Hey, remember that time that Josh Duhamel was accused of cheating on Fergie by boning a stripper?
Sure you do. It only happened a week ago. What? You’ve forgotten already, on the basis that Josh Duhamel is the dullest man who’s ever lived? You think that wasting even a drop of brainpower on someone as inherently dreary as Josh Duhamel is a criminal misuse of humanity’s potential? Yeah, us too, actually.
But tough, because the stripper who Josh Duhamel allegedly had his ferociously mundane way with isn’t letting go of her moment in the spotlight. She’s publicly apologised to Fergie for having sex with her husband, whatever his name is. We’ve forgotten already. That’s how boring he is.
We’re ready to declare this – Josh Duhamel is a genius. Somehow he’s managed to become so unremittingly dull that he can get away with anything he likes. Take this stripper thing – Josh has been accused of having sex with a stripper behind Fergie’s back. Anybody else would have been hounded by the press until they broke down and confessed, but not Josh Duhamel. Josh Duhamel is so boring that nobody cares.
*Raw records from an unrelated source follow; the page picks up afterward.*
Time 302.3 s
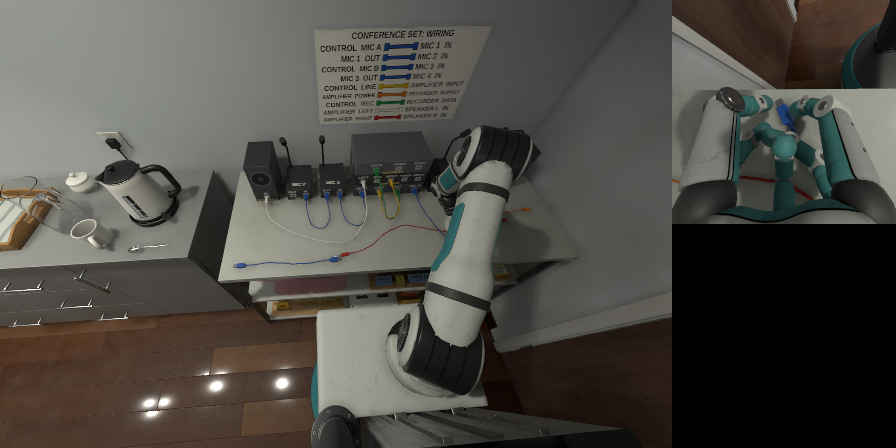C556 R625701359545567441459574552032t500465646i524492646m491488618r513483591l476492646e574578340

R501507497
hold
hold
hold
It’s such a brilliant tactic. Nobody can rouse any enthusiasm for anything he does, so he may as well do whatever he likes. If Josh Duhamel can get away with allegedly having it off with a stripper, then he should see what else he can do before anyone starts to notice him. He should rob banks, happyslap pensioners for their chips and start annexing small European principalities willy nilly. Sure, it’d annoy people but, so long as it was being done by Josh Duhamel, nobody would be able to rouse the enthusiasm to complain about any of it.
But just because Josh Duhamel is a wandering vacuum of all-encompassing nothingness, it doesn’t mean that everyone’s given up on the stripper story. Nicole Forrester, the stripper at the centre of all this, is still doing her best to bang on about it at every opportunity. So much so, in fact, that she’s decided to publicly apologise to Fergie for all the terrible things she did with Josh, just to string out her 15 minutes. US Magazine reports:
“I’m sorry.” At the time of the one-night stand, she explains “I thought, ‘Nobody’s gonna find out. It’s not gonna hurt anybody… I’m sorry that I didn’t think of it like I think of it now.” Things have been tough for Forrester since the news broke. Her son even told her “‘you’re disgusting. I didn’t know you had sex with him,’” she claims.
You have to feel for Nicole Forrester. After all, how was she to know that allegedly sleeping with a married actor and then voluntarily doing numerous high profile paid interviews about it on TV, radio and in print would lead to people finding out about it? She’s the real victim here. That poor woman.
Still, at least the total public apathy towards Nicole Forrester’s claims mean that Josh Duhamel’s film career won’t be put in any danger. He’ll still be able to turn out first-class performances like he did in… oh, look, we don’t know. We can’t even be arsed to Google him. He’ll be fine.